Notebook

Including teleconnection indices as predictors¶

In this tutorial, we demonstrate how to set the atmospheric circulation indices included in the pyESD package as predictor for developing downscaling model. Specifically, in this notebook, we rely on the Recursive predictor selection method for the predictor selection and used LassoLarsCV as the learning model to evaluate the performance of the models generated with and without the indices.

In [7]:

# import all the models required
import os 
import sys 
import pandas as pd 
import numpy as np 
from collections import OrderedDict
import socket

# modules related to pyESD

from pyESD.Weatherstation import read_station_csv
from pyESD.standardizer import MonthlyStandardizer
from pyESD.ESD_utils import store_pickle, store_csv
from pyESD.splitter import KFold
from pyESD.ESD_utils import Dataset
from pyESD.Weatherstation import read_weatherstationnames

Data repositories¶

To avoid the repetition of the paths to the predictors and predictand datasets, we have included them in a script that can easily be imported in all the notebooks

The ERA5 datasets loaded with the Dataset module implemented in the pyESD.ESD_utils
The constructed time series of the predictors are stored in a pickle file to avoid loading them again on the next run. We set the predictordir to store the datasets
We use the read_weatherstationnames to generated a list of all the weather station names that would be used to create the weather station objects
We import all these variable as from read_data import * which is this file: read_data.py

All the weather stations are stored in data

Predictors setting¶

list of predictors to be loaded. Note that these names are the variables names stored in the netCDF files containing the predictors datasets
set the date range that would be used to selected the predictors. Here it should be the same as the training and validation period

In [8]:

# define the predictors that includes the teleconnection indices 

predictors_with_indices = ["NAO", "EA", "SCAN", "EAWR", "t2m", "tp","msl", "v10", "u10", 
              "u250", "u850", "u500","u700", "u1000","v250", "v850", "v500","v700", "v1000",
              "r250", "r850", "r500","r700", "r1000", "z250", "z500", "z700", "z850", "z1000", 
              "t250", "t850", "t500","t700", "t1000","dtd250", "dtd850", "dtd500","dtd700", "dtd1000"
              ]

In [9]:

# define the predictors without teleconnection indices
predictors_without = ["t2m", "tp","msl", "v10", "u10", 
              "u250", "u850", "u500","u700", "u1000","v250", "v850", "v500","v700", "v1000",
              "r250", "r850", "r500","r700", "r1000", "z250", "z500", "z700", "z850", "z1000", 
              "t250", "t850", "t500","t700", "t1000","dtd250", "dtd850", "dtd500","dtd700", "dtd1000"
              ]

In [10]:

# date-range for model training and validation
from1958to2010 = pd.date_range(start="1958-01-01", end="2010-12-31", freq="MS")

control function¶

Define the control function that performs the predictor selection and model training.
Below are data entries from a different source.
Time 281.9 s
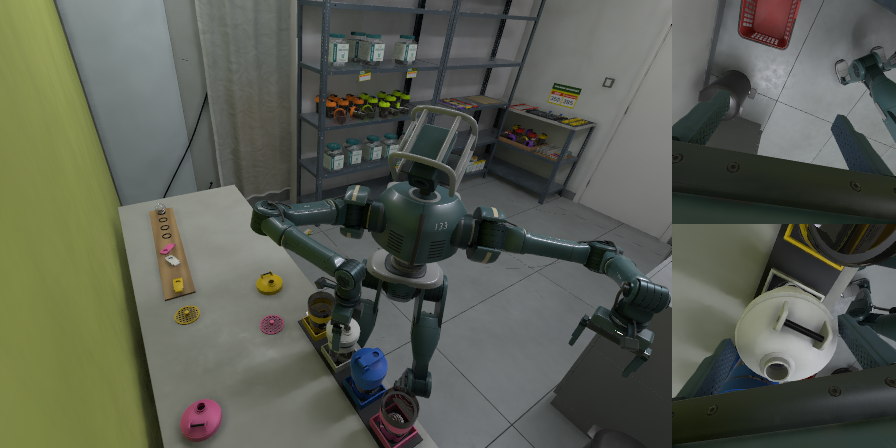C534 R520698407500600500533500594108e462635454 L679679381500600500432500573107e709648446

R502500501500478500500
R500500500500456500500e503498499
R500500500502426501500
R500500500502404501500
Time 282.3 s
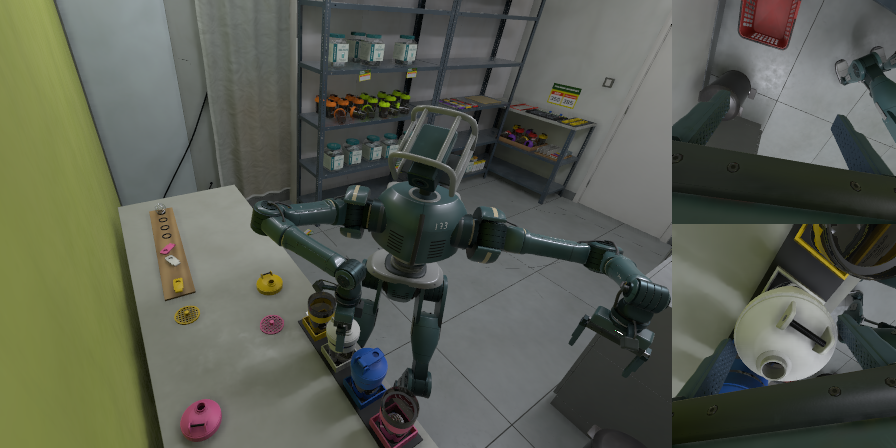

read the station data as object that would apply all the ESD routines
set predictors with the list of predictors defined and the radius to construct the regional means
standardize the data with any of the standardizers. Here we use the MonthlyStandardizer method
defined the scoring metrics to be used for the validation
set the model to be used for the ESD training (here we will use the LassoLarsCV model)
fit the model, here we have to define the predictor selector method (here: Recursive ) to be used for selecting the predictors
get the selected predictors
use the cross_validate_predict to get the cross-validation metrics of the model training
store the selected predictors
stored the validation metrics

In [33]:

def run_predictor_selection_example_to_test_indices(variable, cachedir, stationnames,
                    station_datadir, predictors, predictordir, radius):
    """
    Run an experiment using pyESD to perform predictor selection for a given variable.

    Args:
        variable (str): The target variable to predict, here Precipitation.
        regressor (str): The regression method to use, here we use the RidgeCV regression to test all the predictor selection
        methods.
        selector_method (str): The method for selecting predictors ("Recursive", "TreeBased", "Sequential").
        cachedir (str): Directory to store cached results, here all the files would be stored in the .
        stationnames (list): List of station names. it would be loaded from the read_data file
        station_datadir (str): Directory containing station data files: this is also set in the read the data file
        predictors (list): List of predictor variables.
        predictordir (str): Directory containing predictor data files.
        radius (float): Radius for selecting predictors: also defined in the read_data file
    """
    num_of_stations = len(stationnames)

    # Loop through all stations
    for i in range(num_of_stations):
        stationname = stationnames[i]
        
        # set the exact path for the station  data
        station_dir = os.path.join(station_datadir, stationname + ".csv")
        
        # 1. create the station object using the read_station_csv and apply all the methods on the station object
        
        SO_instance = read_station_csv(filename=station_dir, varname=variable)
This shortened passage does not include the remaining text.